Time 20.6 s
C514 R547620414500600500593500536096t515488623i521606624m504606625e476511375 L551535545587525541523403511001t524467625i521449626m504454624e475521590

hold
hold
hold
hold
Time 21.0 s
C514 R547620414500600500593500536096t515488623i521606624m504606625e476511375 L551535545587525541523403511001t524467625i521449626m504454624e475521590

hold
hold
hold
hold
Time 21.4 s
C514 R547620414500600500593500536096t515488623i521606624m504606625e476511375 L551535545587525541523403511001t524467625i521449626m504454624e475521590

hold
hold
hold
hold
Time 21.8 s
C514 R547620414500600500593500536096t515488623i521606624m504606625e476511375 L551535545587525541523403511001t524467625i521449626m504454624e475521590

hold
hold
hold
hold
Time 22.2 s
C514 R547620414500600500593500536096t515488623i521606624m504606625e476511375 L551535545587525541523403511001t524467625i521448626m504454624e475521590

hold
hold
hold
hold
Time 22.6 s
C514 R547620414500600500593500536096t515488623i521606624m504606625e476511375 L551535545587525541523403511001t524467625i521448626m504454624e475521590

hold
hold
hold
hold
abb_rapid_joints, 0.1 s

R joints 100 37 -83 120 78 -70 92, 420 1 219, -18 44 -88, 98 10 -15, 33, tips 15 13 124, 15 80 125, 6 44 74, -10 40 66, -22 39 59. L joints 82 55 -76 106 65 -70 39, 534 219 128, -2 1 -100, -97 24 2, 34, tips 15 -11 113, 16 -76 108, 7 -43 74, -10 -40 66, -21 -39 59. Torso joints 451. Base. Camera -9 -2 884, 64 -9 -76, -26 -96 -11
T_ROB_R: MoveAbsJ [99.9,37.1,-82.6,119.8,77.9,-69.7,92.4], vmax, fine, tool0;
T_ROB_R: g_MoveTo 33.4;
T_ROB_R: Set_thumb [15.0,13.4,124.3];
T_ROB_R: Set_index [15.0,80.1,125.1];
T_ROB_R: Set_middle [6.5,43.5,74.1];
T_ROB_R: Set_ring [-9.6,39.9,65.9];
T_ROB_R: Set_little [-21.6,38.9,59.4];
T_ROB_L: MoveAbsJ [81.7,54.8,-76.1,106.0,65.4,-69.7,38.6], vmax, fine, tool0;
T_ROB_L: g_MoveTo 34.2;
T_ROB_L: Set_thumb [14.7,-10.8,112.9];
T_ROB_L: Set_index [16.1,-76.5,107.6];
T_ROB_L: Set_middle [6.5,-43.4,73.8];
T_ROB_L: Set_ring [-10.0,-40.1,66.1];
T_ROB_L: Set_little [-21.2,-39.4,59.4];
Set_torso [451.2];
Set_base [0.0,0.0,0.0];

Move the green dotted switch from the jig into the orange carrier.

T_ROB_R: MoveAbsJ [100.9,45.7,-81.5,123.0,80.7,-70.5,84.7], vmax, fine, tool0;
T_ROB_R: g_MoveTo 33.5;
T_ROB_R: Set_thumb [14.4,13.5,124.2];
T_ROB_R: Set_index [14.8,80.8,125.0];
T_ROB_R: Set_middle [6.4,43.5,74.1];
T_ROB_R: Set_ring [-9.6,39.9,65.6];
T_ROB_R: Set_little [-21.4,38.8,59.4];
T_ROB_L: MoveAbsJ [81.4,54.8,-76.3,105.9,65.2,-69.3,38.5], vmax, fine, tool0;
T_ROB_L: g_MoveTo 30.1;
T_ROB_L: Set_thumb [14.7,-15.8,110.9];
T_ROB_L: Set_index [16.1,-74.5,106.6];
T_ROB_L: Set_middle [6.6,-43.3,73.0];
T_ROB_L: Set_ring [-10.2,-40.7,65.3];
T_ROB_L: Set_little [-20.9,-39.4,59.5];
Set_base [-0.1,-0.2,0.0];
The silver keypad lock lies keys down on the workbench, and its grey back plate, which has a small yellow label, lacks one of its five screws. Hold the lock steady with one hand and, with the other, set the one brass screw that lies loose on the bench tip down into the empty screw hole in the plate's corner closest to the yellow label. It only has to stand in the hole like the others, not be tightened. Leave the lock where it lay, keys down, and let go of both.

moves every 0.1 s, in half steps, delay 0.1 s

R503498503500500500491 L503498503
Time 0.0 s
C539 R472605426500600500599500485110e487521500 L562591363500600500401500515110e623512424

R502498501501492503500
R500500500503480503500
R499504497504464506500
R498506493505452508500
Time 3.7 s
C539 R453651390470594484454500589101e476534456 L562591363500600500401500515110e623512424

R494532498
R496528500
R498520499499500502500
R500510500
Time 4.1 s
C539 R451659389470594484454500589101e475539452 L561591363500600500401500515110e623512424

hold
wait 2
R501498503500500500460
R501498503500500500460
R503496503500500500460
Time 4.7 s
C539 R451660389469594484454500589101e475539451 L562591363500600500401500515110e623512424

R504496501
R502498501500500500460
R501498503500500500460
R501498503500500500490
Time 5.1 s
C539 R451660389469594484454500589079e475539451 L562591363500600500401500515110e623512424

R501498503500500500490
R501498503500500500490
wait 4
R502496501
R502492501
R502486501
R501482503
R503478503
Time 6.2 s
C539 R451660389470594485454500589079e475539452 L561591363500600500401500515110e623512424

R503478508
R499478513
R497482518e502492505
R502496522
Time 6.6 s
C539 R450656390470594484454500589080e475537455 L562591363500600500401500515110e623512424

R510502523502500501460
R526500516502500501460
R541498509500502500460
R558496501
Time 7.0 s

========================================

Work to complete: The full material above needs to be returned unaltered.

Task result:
Time 20.6 s
C514 R547620414500600500593500536096t515488623i521606624m504606625e476511375 L551535545587525541523403511001t524467625i521449626m504454624e475521590

hold
hold
hold
hold
Time 21.0 s
C514 R547620414500600500593500536096t515488623i521606624m504606625e476511375 L551535545587525541523403511001t524467625i521449626m504454624e475521590

hold
hold
hold
hold
Time 21.4 s
C514 R547620414500600500593500536096t515488623i521606624m504606625e476511375 L551535545587525541523403511001t524467625i521449626m504454624e475521590

hold
hold
hold
hold
Time 21.8 s
C514 R547620414500600500593500536096t515488623i521606624m504606625e476511375 L551535545587525541523403511001t524467625i521449626m504454624e475521590

hold
hold
hold
hold
Time 22.2 s
C514 R547620414500600500593500536096t515488623i521606624m504606625e476511375 L551535545587525541523403511001t524467625i521448626m504454624e475521590

hold
hold
hold
hold
Time 22.6 s
C514 R547620414500600500593500536096t515488623i521606624m504606625e476511375 L551535545587525541523403511001t524467625i521448626m504454624e475521590

hold
hold
hold
hold
abb_rapid_joints, 0.1 s

R joints 100 37 -83 120 78 -70 92, 420 1 219, -18 44 -88, 98 10 -15, 33, tips 15 13 124, 15 80 125, 6 44 74, -10 40 66, -22 39 59. L joints 82 55 -76 106 65 -70 39, 534 219 128, -2 1 -100, -97 24 2, 34, tips 15 -11 113, 16 -76 108, 7 -43 74, -10 -40 66, -21 -39 59. Torso joints 451. Base. Camera -9 -2 884, 64 -9 -76, -26 -96 -11
T_ROB_R: MoveAbsJ [99.9,37.1,-82.6,119.8,77.9,-69.7,92.4], vmax, fine, tool0;
T_ROB_R: g_MoveTo 33.4;
T_ROB_R: Set_thumb [15.0,13.4,124.3];
T_ROB_R: Set_index [15.0,80.1,125.1];
T_ROB_R: Set_middle [6.5,43.5,74.1];
T_ROB_R: Set_ring [-9.6,39.9,65.9];
T_ROB_R: Set_little [-21.6,38.9,59.4];
T_ROB_L: MoveAbsJ [81.7,54.8,-76.1,106.0,65.4,-69.7,38.6], vmax, fine, tool0;
T_ROB_L: g_MoveTo 34.2;
T_ROB_L: Set_thumb [14.7,-10.8,112.9];
T_ROB_L: Set_index [16.1,-76.5,107.6];
T_ROB_L: Set_middle [6.5,-43.4,73.8];
T_ROB_L: Set_ring [-10.0,-40.1,66.1];
T_ROB_L: Set_little [-21.2,-39.4,59.4];
Set_torso [451.2];
Set_base [0.0,0.0,0.0];

Move the green dotted switch from the jig into the orange carrier.

T_ROB_R: MoveAbsJ [100.9,45.7,-81.5,123.0,80.7,-70.5,84.7], vmax, fine, tool0;
T_ROB_R: g_MoveTo 33.5;
T_ROB_R: Set_thumb [14.4,13.5,124.2];
T_ROB_R: Set_index [14.8,80.8,125.0];
T_ROB_R: Set_middle [6.4,43.5,74.1];
T_ROB_R: Set_ring [-9.6,39.9,65.6];
T_ROB_R: Set_little [-21.4,38.8,59.4];
T_ROB_L: MoveAbsJ [81.4,54.8,-76.3,105.9,65.2,-69.3,38.5], vmax, fine, tool0;
T_ROB_L: g_MoveTo 30.1;
T_ROB_L: Set_thumb [14.7,-15.8,110.9];
T_ROB_L: Set_index [16.1,-74.5,106.6];
T_ROB_L: Set_middle [6.6,-43.3,73.0];
T_ROB_L: Set_ring [-10.2,-40.7,65.3];
T_ROB_L: Set_little [-20.9,-39.4,59.5];
Set_base [-0.1,-0.2,0.0];
The silver keypad lock lies keys down on the workbench, and its grey back plate, which has a small yellow label, lacks one of its five screws. Hold the lock steady with one hand and, with the other, set the one brass screw that lies loose on the bench tip down into the empty screw hole in the plate's corner closest to the yellow label. It only has to stand in the hole like the others, not be tightened. Leave the lock where it lay, keys down, and let go of both.

moves every 0.1 s, in half steps, delay 0.1 s

R503498503500500500491 L503498503
Time 0.0 s
C539 R472605426500600500599500485110e487521500 L562591363500600500401500515110e623512424

R502498501501492503500
R500500500503480503500
R499504497504464506500
R498506493505452508500
Time 3.7 s
C539 R453651390470594484454500589101e476534456 L562591363500600500401500515110e623512424

R494532498
R496528500
R498520499499500502500
R500510500
Time 4.1 s
C539 R451659389470594484454500589101e475539452 L561591363500600500401500515110e623512424

hold
wait 2
R501498503500500500460
R501498503500500500460
R503496503500500500460
Time 4.7 s
C539 R451660389469594484454500589101e475539451 L562591363500600500401500515110e623512424

R504496501
R502498501500500500460
R501498503500500500460
R501498503500500500490
Time 5.1 s
C539 R451660389469594484454500589079e475539451 L562591363500600500401500515110e623512424

R501498503500500500490
R501498503500500500490
wait 4
R502496501
R502492501
R502486501
R501482503
R503478503
Time 6.2 s
C539 R451660389470594485454500589079e475539452 L561591363500600500401500515110e623512424

R503478508
R499478513
R497482518e502492505
R502496522
Time 6.6 s
C539 R450656390470594484454500589080e475537455 L562591363500600500401500515110e623512424

R510502523502500501460
R526500516502500501460
R541498509500502500460
R558496501
Time 7.0 s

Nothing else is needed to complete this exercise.